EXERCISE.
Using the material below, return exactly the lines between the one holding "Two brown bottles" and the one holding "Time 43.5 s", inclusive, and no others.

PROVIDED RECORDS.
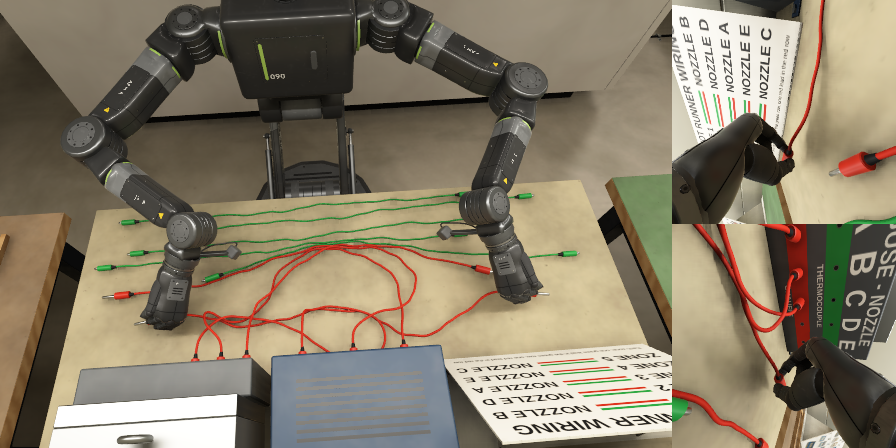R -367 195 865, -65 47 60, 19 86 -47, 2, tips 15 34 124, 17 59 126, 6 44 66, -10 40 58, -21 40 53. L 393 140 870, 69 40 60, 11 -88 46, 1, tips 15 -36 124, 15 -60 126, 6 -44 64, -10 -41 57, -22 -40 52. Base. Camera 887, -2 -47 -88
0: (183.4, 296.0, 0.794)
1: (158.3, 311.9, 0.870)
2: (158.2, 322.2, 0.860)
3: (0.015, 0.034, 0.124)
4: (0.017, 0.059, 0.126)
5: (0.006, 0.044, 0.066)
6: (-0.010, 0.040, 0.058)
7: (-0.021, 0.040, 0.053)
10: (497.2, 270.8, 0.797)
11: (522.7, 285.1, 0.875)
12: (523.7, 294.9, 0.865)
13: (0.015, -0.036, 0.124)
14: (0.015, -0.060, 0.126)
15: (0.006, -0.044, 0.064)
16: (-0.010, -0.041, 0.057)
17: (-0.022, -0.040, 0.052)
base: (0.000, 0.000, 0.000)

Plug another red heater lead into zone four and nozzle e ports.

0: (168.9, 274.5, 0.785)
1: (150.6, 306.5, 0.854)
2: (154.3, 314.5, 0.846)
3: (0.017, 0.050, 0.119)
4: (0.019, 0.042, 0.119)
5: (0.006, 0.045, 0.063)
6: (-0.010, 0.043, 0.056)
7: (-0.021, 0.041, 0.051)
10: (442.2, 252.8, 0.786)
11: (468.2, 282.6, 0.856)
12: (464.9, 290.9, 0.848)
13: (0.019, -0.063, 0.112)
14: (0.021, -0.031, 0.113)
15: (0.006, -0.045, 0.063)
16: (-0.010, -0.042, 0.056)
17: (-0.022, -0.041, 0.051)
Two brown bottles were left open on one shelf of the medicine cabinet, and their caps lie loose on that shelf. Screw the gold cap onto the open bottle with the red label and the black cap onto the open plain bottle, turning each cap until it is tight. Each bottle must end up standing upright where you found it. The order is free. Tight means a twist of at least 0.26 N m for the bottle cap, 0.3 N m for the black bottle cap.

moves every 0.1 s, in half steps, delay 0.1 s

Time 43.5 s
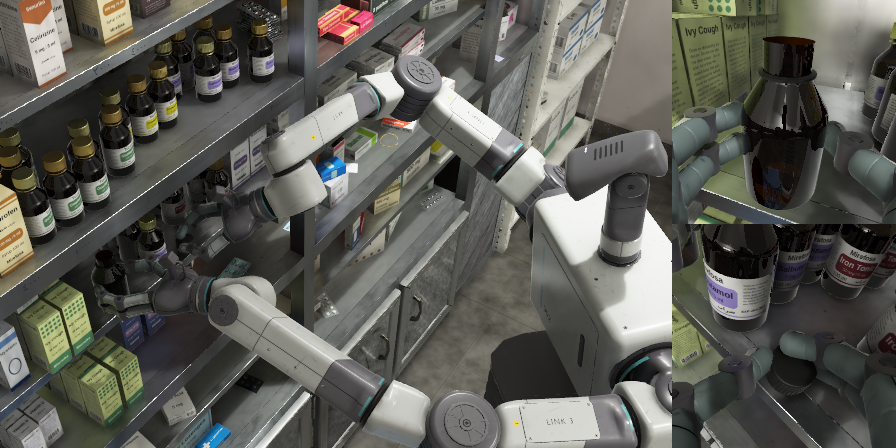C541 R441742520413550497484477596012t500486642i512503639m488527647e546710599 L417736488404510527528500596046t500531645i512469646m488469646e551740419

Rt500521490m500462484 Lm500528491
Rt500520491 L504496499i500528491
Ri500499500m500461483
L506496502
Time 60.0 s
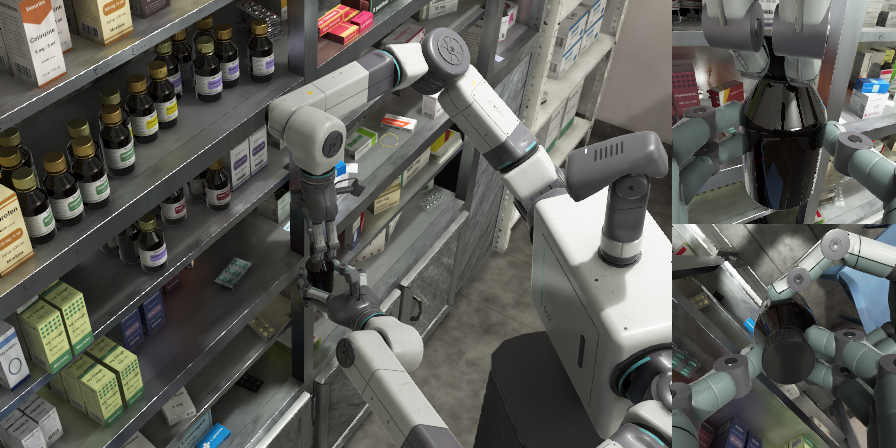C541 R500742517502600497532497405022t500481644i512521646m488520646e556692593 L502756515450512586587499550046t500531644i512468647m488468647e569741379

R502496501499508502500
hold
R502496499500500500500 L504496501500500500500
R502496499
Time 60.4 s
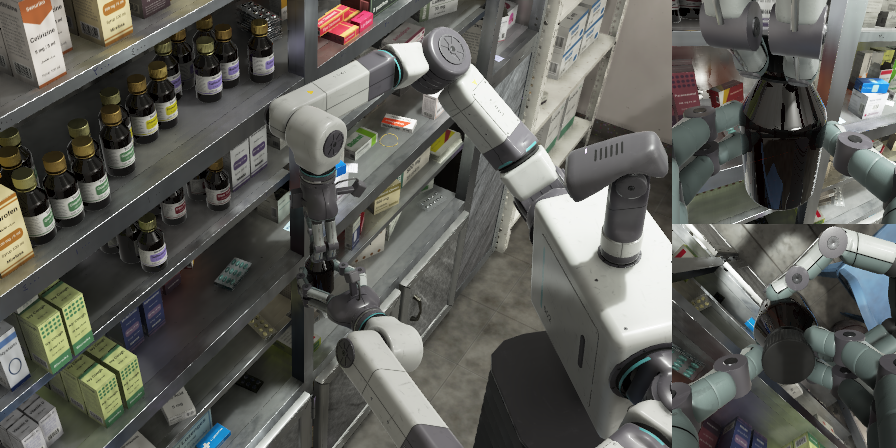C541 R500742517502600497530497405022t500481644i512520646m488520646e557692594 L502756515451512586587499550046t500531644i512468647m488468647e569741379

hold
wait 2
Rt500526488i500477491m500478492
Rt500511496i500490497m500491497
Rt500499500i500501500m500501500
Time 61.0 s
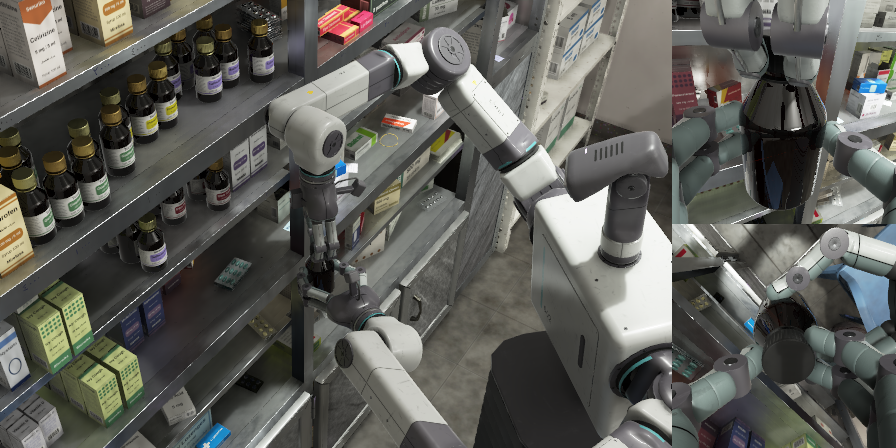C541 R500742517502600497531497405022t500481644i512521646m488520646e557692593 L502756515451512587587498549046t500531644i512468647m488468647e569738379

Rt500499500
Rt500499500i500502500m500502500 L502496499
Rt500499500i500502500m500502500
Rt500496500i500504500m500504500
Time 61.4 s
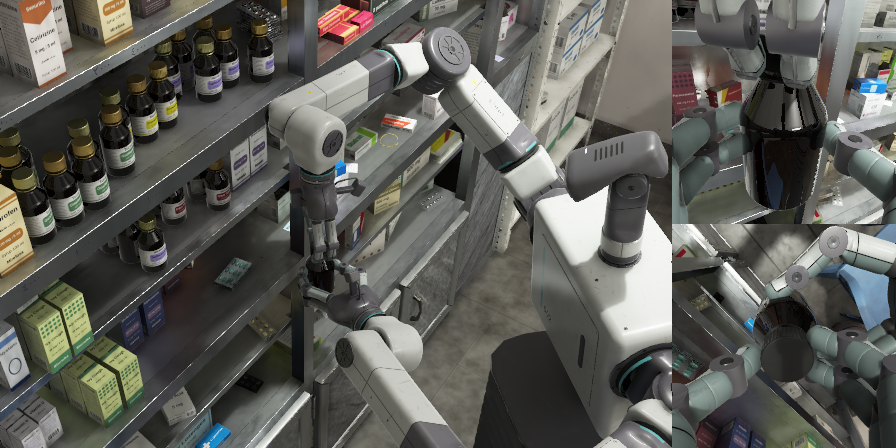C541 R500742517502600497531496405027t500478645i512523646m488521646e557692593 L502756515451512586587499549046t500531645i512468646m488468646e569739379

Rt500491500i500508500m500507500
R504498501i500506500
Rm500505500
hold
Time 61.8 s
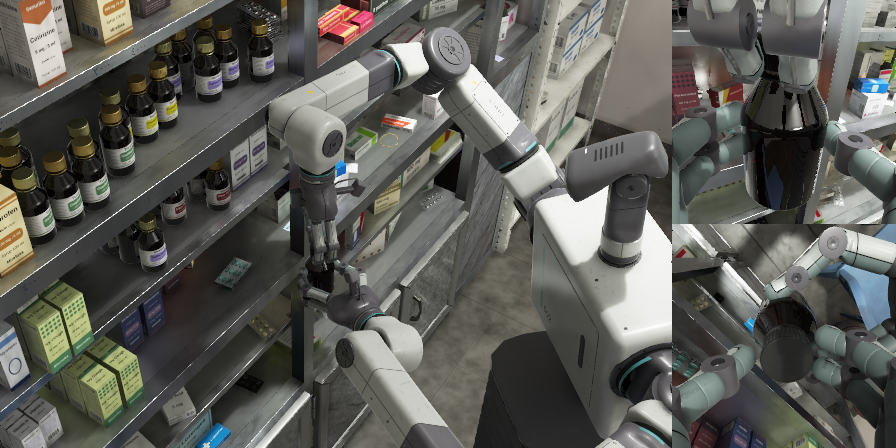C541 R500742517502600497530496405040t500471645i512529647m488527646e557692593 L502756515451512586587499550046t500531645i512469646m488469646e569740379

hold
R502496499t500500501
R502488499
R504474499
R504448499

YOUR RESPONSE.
Two brown bottles were left open on one shelf of the medicine cabinet, and their caps lie loose on that shelf. Screw the gold cap onto the open bottle with the red label and the black cap onto the open plain bottle, turning each cap until it is tight. Each bottle must end up standing upright where you found it. The order is free. Tight means a twist of at least 0.26 N m for the bottle cap, 0.3 N m for the black bottle cap.

moves every 0.1 s, in half steps, delay 0.1 s

Time 43.5 s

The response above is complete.